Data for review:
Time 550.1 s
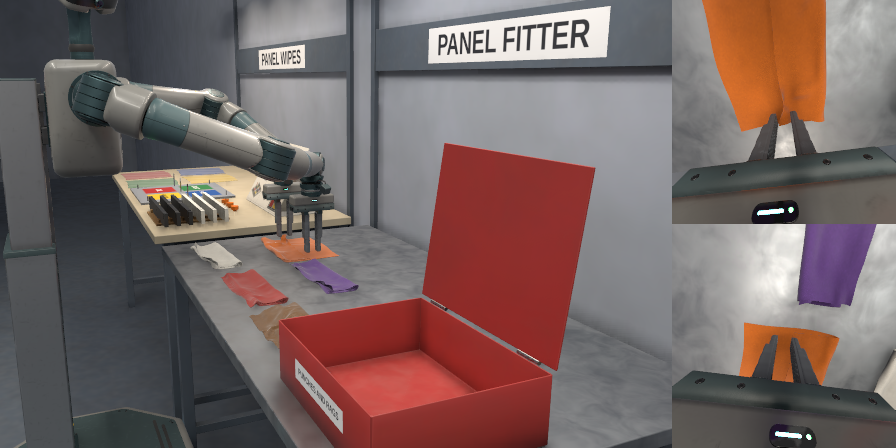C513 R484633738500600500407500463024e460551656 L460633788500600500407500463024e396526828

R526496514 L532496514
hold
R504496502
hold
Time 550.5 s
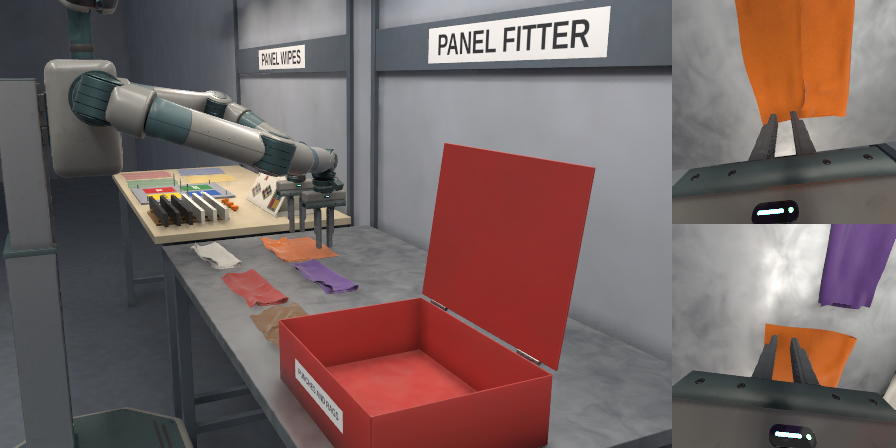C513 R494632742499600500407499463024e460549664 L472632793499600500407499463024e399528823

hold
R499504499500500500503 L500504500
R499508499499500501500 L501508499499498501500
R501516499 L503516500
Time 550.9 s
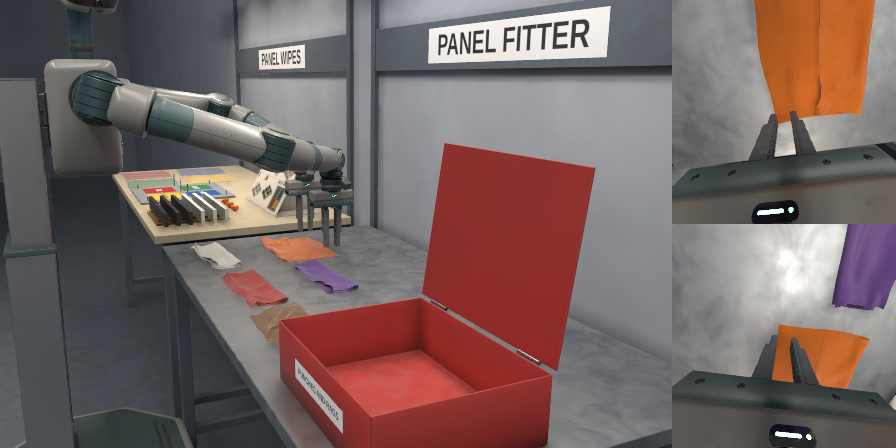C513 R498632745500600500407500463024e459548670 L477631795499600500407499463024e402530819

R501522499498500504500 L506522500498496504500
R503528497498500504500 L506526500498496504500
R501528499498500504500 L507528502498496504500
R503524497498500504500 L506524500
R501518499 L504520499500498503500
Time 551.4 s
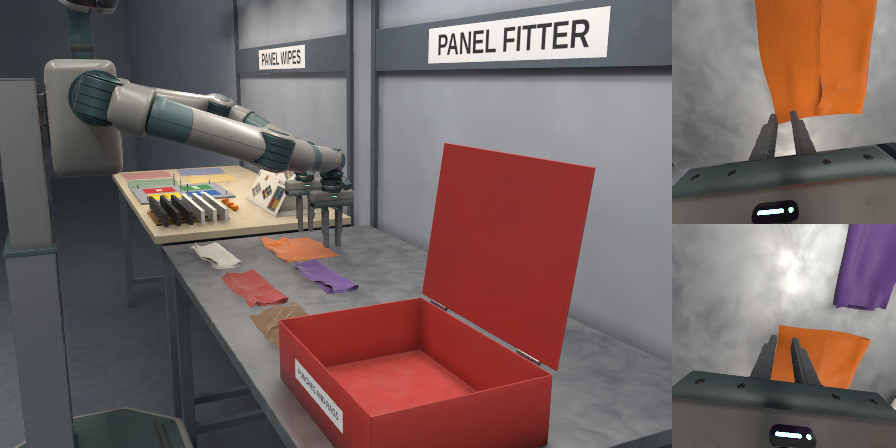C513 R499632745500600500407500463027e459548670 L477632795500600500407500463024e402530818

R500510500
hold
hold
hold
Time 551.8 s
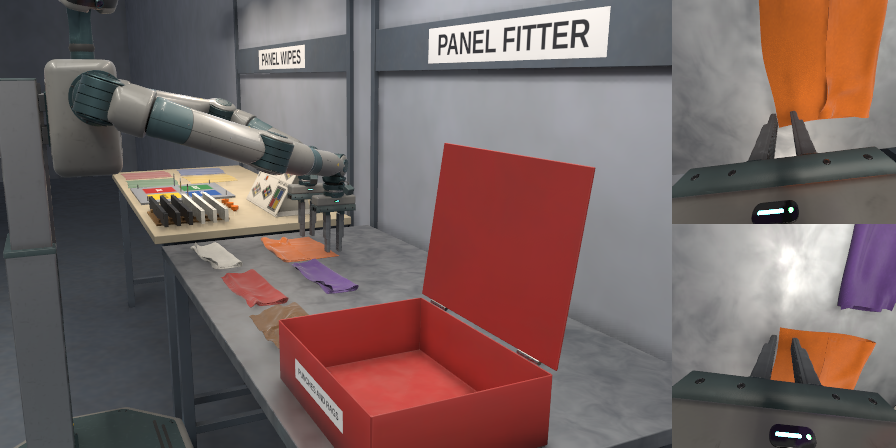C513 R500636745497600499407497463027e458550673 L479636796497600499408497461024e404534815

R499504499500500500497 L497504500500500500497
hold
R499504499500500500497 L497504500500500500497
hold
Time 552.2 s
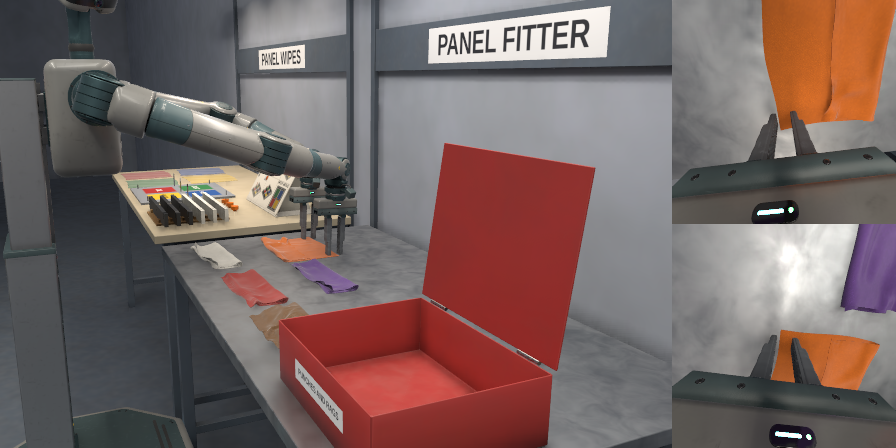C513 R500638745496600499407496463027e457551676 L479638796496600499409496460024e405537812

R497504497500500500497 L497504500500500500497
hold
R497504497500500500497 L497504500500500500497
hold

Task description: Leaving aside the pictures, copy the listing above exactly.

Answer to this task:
Time 550.1 s
C513 R484633738500600500407500463024e460551656 L460633788500600500407500463024e396526828

R526496514 L532496514
hold
R504496502
hold
Time 550.5 s
C513 R494632742499600500407499463024e460549664 L472632793499600500407499463024e399528823

hold
R499504499500500500503 L500504500
R499508499499500501500 L501508499499498501500
R501516499 L503516500
Time 550.9 s
C513 R498632745500600500407500463024e459548670 L477631795499600500407499463024e402530819

R501522499498500504500 L506522500498496504500
R503528497498500504500 L506526500498496504500
R501528499498500504500 L507528502498496504500
R503524497498500504500 L506524500
R501518499 L504520499500498503500
Time 551.4 s
C513 R499632745500600500407500463027e459548670 L477632795500600500407500463024e402530818

R500510500
hold
hold
hold
Time 551.8 s
C513 R500636745497600499407497463027e458550673 L479636796497600499408497461024e404534815

R499504499500500500497 L497504500500500500497
hold
R499504499500500500497 L497504500500500500497
hold
Time 552.2 s
C513 R500638745496600499407496463027e457551676 L479638796496600499409496460024e405537812

R497504497500500500497 L497504500500500500497
hold
R497504497500500500497 L497504500500500500497
hold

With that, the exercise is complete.